AuthorBuell, Samuel W.
PositionBook review

BECOMING A LAW PROFESSOR: A CANDIDATE'S GUIDE. By Brannon P. Denning, Marcia L. McCormick, and Jeffrey M. Lipshaw. Chicago: American Bar Association. 2010. Pp. xv, 145. $99.95.

INTRODUCTION

What does it take to become a law professor? With the publication of Brannon Denning, Marcia McCormick, and Jeffrey Lipshaw's Becoming a Law Professor: A Candidate's Guide, (1) we can now say--as academics do--that there is a literature on this question. Previously, much of the advice on this topic consisted of postings to blogs and other websites, which comprise probably the most detailed set of writings law professors have created in that medium. (2)

The arrival of a monograph pulls this body of advice together, organizes it, adds substantially to it, and supplies a handy tool for the kit of any aspiring professorial candidate. The guide's authors have performed a service for which the hundreds of teaching aspirants who enter the Association of American Law Schools ("AALS") pool each season will owe them gratitude.

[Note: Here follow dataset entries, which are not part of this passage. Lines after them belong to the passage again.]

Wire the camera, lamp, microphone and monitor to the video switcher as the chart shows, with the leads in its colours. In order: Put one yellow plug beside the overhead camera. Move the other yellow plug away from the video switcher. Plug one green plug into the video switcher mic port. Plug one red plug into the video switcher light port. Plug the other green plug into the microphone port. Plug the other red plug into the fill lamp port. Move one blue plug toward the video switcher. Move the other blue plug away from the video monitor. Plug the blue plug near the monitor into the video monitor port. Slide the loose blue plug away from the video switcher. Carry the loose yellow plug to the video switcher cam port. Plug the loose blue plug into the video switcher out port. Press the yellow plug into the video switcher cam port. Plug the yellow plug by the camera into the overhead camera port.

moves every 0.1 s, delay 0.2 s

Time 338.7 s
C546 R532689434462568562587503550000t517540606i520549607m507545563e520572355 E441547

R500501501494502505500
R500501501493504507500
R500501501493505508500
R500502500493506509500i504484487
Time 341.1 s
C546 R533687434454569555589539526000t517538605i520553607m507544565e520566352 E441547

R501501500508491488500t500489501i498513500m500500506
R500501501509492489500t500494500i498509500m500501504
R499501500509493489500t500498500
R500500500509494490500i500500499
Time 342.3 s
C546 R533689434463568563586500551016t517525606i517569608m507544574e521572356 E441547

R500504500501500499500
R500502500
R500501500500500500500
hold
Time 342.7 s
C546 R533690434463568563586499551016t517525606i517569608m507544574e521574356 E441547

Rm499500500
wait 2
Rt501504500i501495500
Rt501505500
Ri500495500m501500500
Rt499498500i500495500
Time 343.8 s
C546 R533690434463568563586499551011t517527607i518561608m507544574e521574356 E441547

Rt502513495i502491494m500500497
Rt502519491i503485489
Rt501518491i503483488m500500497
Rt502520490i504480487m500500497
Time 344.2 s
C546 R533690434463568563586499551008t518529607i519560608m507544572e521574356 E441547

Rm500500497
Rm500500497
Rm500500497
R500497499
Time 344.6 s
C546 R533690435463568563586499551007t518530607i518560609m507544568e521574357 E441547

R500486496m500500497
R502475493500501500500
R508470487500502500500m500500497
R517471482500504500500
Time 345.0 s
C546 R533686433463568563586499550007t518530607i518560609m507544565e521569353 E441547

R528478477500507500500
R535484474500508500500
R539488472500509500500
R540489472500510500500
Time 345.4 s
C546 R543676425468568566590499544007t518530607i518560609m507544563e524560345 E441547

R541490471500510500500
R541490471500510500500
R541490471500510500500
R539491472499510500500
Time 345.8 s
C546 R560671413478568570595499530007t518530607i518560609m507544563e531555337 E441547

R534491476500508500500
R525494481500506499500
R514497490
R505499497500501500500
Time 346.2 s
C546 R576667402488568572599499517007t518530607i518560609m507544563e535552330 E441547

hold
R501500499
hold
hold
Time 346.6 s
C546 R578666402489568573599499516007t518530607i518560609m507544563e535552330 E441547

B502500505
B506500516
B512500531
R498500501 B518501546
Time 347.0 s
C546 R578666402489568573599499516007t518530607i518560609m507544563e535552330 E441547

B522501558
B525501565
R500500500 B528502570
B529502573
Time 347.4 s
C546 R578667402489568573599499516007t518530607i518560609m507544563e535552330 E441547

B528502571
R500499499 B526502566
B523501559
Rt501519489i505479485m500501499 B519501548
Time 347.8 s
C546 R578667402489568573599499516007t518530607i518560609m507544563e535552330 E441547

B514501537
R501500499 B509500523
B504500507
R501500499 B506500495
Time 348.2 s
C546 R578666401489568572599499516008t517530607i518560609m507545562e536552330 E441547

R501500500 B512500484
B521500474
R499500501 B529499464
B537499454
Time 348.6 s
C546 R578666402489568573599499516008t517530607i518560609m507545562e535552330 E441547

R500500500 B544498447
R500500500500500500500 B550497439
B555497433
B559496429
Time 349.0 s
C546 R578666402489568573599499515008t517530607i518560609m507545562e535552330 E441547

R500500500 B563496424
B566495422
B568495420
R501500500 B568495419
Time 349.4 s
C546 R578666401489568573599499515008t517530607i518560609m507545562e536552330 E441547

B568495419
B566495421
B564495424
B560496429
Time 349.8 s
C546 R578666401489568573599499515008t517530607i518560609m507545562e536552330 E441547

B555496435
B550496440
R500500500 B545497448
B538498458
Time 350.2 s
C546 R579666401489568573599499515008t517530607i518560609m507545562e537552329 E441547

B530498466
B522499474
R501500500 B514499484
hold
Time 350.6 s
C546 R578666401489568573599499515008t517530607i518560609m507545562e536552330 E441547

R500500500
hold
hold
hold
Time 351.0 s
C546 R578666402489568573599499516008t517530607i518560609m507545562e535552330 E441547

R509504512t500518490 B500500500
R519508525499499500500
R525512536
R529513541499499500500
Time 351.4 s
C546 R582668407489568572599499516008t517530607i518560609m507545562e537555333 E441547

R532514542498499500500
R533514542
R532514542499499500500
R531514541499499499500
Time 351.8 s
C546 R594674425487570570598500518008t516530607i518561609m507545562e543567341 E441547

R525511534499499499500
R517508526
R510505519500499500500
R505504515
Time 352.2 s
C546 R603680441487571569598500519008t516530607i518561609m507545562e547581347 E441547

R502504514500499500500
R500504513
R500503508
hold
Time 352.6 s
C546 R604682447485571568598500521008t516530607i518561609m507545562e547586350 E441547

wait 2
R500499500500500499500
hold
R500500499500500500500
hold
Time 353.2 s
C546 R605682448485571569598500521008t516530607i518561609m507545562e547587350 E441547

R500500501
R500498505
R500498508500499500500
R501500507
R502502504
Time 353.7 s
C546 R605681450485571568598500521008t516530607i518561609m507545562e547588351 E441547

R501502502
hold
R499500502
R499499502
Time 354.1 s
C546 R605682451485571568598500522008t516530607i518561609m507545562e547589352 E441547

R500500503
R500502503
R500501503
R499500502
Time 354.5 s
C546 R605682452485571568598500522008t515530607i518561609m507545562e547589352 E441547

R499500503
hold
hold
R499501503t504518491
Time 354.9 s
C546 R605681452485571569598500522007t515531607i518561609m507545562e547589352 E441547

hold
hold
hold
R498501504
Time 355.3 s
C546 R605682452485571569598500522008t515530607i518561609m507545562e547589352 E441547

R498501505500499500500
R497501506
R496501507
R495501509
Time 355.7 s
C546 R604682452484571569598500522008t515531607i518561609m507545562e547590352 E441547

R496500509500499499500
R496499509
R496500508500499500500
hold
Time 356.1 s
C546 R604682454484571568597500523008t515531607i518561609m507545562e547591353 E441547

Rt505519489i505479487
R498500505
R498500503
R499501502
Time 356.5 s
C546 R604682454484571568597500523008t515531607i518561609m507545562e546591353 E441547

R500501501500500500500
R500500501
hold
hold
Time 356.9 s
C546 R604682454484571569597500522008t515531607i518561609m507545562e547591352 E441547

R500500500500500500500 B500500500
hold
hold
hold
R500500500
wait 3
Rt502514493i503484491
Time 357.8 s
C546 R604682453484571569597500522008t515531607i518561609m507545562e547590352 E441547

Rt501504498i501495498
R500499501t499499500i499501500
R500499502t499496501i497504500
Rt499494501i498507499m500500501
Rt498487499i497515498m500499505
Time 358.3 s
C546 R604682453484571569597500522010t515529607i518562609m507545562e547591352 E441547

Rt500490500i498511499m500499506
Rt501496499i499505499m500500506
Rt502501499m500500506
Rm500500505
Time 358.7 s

Written in the style of a backpacker's guide--with the voice of intrepid reporters whose blisters have turned to calluses--Becoming a Law Professor hits the key points one needs to know to pass through the land of hiring in the legal academy without falling victim to common injuries, fatigue, hazards, and mistakes that are easily avoidable with proper preparation and local knowledge.

But Becoming a Law Professor and its progenitors in the blogosphere tend to slip much too quickly past a question that must arise well before one begins packing one's bags for this journey. The question of what it takes to become a law professor turns on what kind of law professor one means to be. This prior question extends deeper than the standard formal distinctions among categories of law faculty that the literature does a good job of explaining. (3) Even among tenured faculty, there is--if we are honest with ourselves--a distinction between those with the goal of a professorship only and those who strive to become scholars of law. The latter category includes the professor whose work will be read and valued by those who do valuable work in her field and the professor whom other faculties would be eager to have present her work at their schools, perhaps visit for a semester or a year, or even hire laterally. The distinction here has at least a partial connection to quality of law school, but we need not turn to rankings; it is sufficient to agree that the distinction exists.

Becoming a Law Professor crystallizes two related issues that have been bothering me about the emerging literature on how to become a law professor, one having to do with the production of law professors and the other having to do with the American meritocracy more generally.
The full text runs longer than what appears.